同様に、6月29日に自分自身の星座であるおひつじ座で下弦の月(意識の危機)を迎えていく今週のあなたもまた、これまでなんとなく受け入れてしまっていたものに、改めて「NO」を突きつけていくべし。
アウレリウスの場合
プラトン以来の理想とされた「哲人君主」の実現例と見なされた紀元2世紀のローマ皇帝であり、ストア派の哲学者でもあったM・アウレリウスが、戦地でも書き続けた日々の備忘録である『自省録』に次のような一節があります。
たとえ汝が三千年、いや三万年生きようとも、誰もいま生きている生以外の生を失うことはなく、いま失う生以外の生を生きることもない(…)最も長い生涯と、最も短い生涯とは、それゆえ、同等(中略)万物は流転するが、おなじ軌跡を繰り返しているのであり、見者にとっては、それは百年みていようと二百年みていようと、永劫に同じことだ。
無限の長さのフランスパンを想像してみるといいかも知れません。

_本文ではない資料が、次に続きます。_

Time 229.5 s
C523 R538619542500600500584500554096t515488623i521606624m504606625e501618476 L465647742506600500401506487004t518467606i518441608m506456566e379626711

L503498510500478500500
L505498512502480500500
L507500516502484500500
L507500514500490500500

その全体を食べ切ることはできなくても、パンを一口食べただけでも、「味」という点では、その全体を味わったことと同等と言えるのではないでしょうか。
問題があるとすれば、それはむしろ「一口しか味わってないから」と、瞬間や短い今を単なる通過や過程として過小評価することの方にあるように思います。
その意味で、今週のおひつじ座もまた、長く続くものやことよりも、現在の短く鮮烈な<味わい>にこそ集中していきたいところです。